For one more post, I have to deal with the gun violence issue. The psychological roots of the obsession that some people, especially American males, have long had with guns. 

There are lots of theories out there about the psychological roots of some people's fascination with guns. A Freudian one that irks me claims that a gun is a kind of "phallic extension" and that is why guns appeal so primally to some men. 

But the idea that a gun is a "phallic extension" for insecure men, for me, just makes no sense. The link between the image of a gun and that of a phallus is just too tenuous and far-fetched. At that rate, shovels and conductors' batons and so many other objects could be seen as "phallic extensions". Wotan! That theory is founded on about as much evidence as Norse mythology.

On the other hand, I think some models from the science of Comparative Psychology do have things to tell us. One that I find interesting is called the "cichlid effect".  

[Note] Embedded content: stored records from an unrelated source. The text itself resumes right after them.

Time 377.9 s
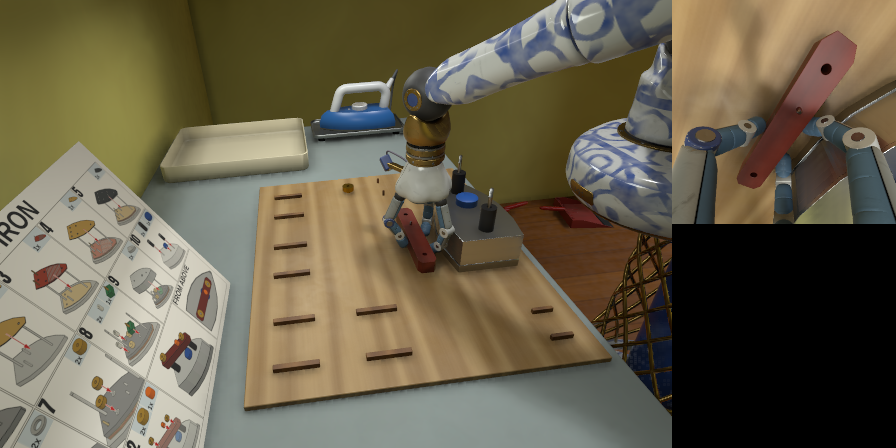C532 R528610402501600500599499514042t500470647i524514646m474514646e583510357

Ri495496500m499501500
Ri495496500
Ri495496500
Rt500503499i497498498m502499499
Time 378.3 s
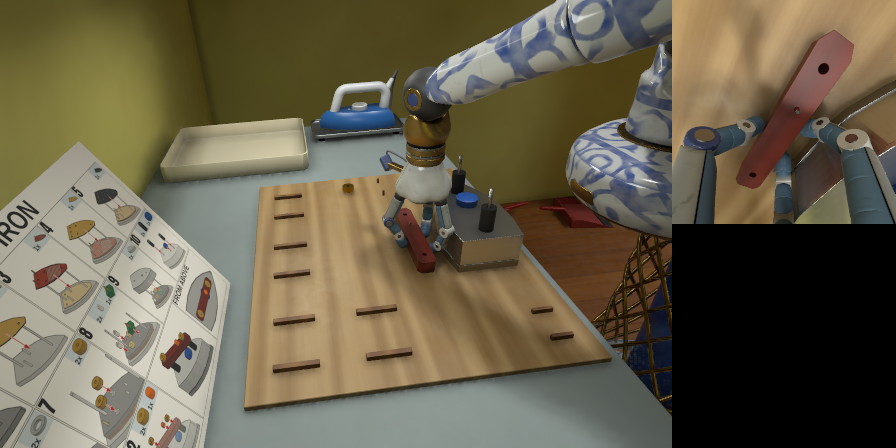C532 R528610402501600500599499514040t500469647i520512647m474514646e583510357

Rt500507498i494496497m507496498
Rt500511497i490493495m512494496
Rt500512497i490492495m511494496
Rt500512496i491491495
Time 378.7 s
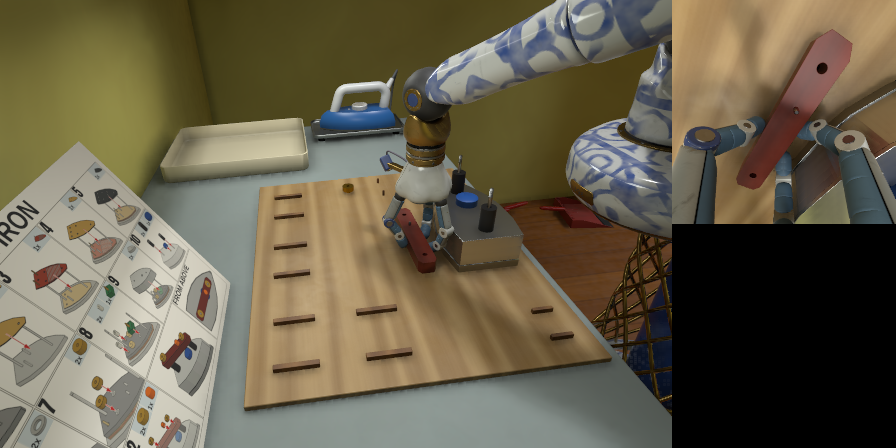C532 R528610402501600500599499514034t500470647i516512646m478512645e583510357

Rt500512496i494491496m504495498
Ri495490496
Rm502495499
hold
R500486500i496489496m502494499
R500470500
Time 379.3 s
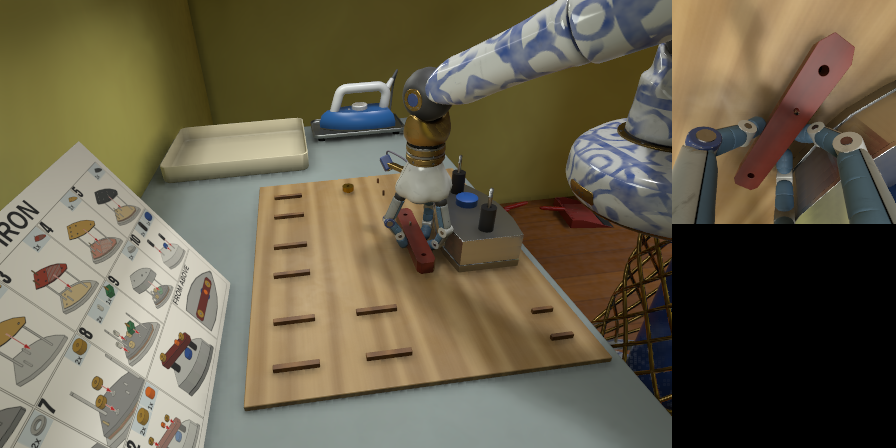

It has been cited by several major writers. I first learned about this "effect" in 1970. Kate Millett, in a book called "Sexual Politics", discussed the ways in which human sexual relations are analogous to relations in the political world. There are opening moves, proposals that are subtle or not so subtle, counter-proposals, agreements that are spoken - or more often implied - disputes, resolutions, etc. - in politics and in human relationships. Sex as politics is a useful metaphor.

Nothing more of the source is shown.